Lagos landlords vs tenants: Is there light at the end of this tunnel?
Most Lagosians are tenants, spending half their income just to keep a roof over their heads. Now, lawmakers are taking time of their ‘usual no-work, lots of pay’, taking aim at rent madness with a bill that could finally shift the power balance.

The Lagos landlord-tenant saga did not just pop up; it is a full-blown reality show on repeat. You go house hunting, your agent first parades a mansion you cannot afford, then pushes you into a “room self-con”, or dumps you in the middle of nowhere where catching a ride to work feels like winning the lottery.
Now, rent is just one part of the battle. You are also slapped with agreement and agent fees that rival your annual rent, and landlords keep hiking rates because of random “POP ceiling” upgrades.
Try scrolling through social media, and you will see countless “very comfortable” listings, laughably overpriced, always tactical. This is not hyperbole; it is Lagos, live and charged.
While the dilemma is clear, the Lagos State House of Assembly just carried out a public hearing on a fresh bill meant to rewrite the landlord-tenant narrative. Despite a modest 15 percent rise in housing units since 2016, more than 70 percent of Lagosians are renters, many of whom funnel 40 to 60 percent of their income into rent.

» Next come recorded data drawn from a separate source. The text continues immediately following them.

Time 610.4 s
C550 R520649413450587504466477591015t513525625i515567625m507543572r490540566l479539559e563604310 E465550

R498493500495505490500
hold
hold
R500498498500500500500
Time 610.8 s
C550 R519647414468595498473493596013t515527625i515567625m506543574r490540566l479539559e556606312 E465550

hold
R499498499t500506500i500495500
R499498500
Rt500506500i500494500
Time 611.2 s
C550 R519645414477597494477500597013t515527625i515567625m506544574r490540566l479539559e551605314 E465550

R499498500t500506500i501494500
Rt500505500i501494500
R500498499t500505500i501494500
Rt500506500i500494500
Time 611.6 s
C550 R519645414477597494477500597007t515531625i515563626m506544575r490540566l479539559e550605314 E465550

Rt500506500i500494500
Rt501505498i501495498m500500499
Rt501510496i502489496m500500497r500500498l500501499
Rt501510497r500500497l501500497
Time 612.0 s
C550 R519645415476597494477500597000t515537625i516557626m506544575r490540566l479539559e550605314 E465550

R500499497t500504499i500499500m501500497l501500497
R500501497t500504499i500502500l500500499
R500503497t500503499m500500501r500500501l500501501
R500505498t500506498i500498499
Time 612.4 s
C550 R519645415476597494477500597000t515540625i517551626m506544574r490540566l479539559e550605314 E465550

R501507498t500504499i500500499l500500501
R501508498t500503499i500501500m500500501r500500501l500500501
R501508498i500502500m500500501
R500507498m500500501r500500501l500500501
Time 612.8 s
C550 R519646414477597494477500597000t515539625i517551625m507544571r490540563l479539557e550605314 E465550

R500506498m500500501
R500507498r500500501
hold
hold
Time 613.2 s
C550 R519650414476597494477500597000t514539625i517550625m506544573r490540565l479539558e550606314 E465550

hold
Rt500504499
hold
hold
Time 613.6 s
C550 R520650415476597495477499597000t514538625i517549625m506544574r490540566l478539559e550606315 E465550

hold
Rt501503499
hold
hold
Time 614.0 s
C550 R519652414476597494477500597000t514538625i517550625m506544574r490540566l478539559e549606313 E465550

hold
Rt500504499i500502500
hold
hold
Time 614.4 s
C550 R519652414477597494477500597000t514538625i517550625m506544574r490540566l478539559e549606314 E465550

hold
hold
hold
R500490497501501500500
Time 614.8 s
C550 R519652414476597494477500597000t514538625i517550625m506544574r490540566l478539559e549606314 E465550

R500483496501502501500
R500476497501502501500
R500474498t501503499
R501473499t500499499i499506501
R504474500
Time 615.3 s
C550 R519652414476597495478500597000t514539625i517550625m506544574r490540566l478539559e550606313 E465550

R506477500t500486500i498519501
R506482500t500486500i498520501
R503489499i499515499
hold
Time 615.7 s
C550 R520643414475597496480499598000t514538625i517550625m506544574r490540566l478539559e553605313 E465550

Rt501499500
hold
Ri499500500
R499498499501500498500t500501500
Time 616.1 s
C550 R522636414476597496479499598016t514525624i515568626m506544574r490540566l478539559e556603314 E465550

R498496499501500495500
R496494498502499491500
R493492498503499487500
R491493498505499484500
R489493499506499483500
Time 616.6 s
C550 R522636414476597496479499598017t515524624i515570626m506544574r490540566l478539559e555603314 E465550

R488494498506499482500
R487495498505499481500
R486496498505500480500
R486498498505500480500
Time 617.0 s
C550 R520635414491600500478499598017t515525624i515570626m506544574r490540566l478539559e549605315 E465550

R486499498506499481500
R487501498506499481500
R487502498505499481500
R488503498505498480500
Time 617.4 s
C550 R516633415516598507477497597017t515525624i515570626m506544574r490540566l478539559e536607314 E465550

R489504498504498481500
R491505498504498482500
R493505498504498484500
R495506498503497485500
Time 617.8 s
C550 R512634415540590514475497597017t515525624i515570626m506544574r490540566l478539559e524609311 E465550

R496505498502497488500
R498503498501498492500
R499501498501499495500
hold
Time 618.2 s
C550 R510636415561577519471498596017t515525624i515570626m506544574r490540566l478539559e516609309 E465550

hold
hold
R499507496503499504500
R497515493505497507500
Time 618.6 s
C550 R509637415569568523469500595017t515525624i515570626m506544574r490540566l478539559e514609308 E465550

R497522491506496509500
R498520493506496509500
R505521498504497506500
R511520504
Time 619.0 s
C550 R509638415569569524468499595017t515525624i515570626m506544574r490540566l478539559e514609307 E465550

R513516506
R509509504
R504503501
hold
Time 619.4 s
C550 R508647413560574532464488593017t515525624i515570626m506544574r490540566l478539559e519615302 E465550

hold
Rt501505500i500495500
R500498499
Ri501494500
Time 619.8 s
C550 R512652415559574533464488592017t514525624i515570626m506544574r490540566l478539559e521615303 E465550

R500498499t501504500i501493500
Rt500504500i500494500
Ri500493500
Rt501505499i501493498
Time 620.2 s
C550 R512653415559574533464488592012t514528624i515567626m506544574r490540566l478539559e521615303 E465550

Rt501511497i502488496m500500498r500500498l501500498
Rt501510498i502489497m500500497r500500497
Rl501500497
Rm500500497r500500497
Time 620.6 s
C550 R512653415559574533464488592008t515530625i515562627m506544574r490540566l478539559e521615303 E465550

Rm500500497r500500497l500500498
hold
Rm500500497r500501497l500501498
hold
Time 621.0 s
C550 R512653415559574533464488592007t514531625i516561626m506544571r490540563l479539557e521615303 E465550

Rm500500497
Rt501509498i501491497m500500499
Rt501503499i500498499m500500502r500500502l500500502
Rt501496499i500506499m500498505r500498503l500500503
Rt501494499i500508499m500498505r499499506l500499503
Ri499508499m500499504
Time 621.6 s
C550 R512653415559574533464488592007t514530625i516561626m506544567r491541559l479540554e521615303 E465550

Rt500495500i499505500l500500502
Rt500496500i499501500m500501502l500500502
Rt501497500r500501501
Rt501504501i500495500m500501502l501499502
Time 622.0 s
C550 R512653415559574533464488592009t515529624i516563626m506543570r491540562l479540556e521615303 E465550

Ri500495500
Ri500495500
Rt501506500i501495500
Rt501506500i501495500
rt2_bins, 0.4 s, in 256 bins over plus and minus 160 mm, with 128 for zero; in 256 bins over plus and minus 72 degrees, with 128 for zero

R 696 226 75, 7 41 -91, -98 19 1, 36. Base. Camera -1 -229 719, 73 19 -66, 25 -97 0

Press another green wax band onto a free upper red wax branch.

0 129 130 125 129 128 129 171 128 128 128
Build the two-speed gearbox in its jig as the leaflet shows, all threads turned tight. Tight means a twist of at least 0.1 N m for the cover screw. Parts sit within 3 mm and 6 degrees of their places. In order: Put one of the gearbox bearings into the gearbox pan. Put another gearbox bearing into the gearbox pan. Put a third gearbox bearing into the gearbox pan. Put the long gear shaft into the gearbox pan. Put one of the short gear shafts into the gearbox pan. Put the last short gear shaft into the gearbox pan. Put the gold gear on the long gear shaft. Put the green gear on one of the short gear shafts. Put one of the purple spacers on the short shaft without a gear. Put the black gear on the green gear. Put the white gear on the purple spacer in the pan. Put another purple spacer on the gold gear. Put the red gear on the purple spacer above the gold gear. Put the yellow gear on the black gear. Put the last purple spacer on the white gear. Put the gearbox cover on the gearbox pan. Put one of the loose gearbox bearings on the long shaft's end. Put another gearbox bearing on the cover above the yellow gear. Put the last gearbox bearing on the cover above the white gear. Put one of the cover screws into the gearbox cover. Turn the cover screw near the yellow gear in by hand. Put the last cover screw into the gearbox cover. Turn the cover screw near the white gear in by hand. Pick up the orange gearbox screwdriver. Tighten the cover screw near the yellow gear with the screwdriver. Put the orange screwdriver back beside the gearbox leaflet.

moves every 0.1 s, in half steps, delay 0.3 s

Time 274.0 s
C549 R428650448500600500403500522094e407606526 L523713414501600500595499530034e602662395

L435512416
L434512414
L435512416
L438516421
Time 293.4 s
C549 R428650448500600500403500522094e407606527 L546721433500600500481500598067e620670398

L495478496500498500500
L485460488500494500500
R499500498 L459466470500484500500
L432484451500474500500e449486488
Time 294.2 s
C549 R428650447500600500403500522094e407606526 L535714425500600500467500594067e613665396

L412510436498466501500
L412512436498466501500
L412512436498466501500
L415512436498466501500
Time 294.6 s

Also Read: Lagos moving towards monthly rent payments as fast as possible to bring tenants relief
This bill, stretching across four parts and 45 clauses, is intended to draw bright lines around rent payments, eviction protocols, dispute resolution, and tenancy agreements. It promises to curb the fee madness and speed up legal clarity for all parties involved.
Further, lawmakers are eyeing a five percent cap on agency fees, a massive drop from the 10 percent norm, complete with serious penalties for violators, including imprisonment or fines if registered agents exceed the limit.
A new draft also bans both landlords and agents from demanding more than three months of rent for monthly tenancies, and one year upfront for yearly ones. Demanding more, and you face fines or up to three months behind bars.
Even signed receipts, timely remittances, proper registration of agents, and peaceful entry for inspections are being baked into law.
This fight for fairness resonates beyond the halls of power. Lagos’s tenants, especially young professionals, are railing online about absurd rent hikes and these emblematic “shackles” of housing costs.
Is the pipeline of landlords defending steep prices because construction costs jumped or inflation soared? That is just the cost of doing business, or so they say. But when you are paying upwards of ₦1.5 million annually for a two-room apartment with no amenities, it stops being a cost; it is a crisis.
We have seen how time and inflation can burn through contracts. Tenants who have had their rents doubled in just a few years are multiplying faster than sunset stories. And years from now, when tenants share how they poured more into agent fees than rent itself, that is the evidence for change, if the law catches up. This bill offers that chance.
Lagos is tough, savvy, and survives on hustle. But if this legislation becomes law, it could give us rents that are predictable rather than punitive, agreements that do not exploit, and stability rather than fracture. It will not fix everything, but it could finally let Lagos residents breathe. Just a little.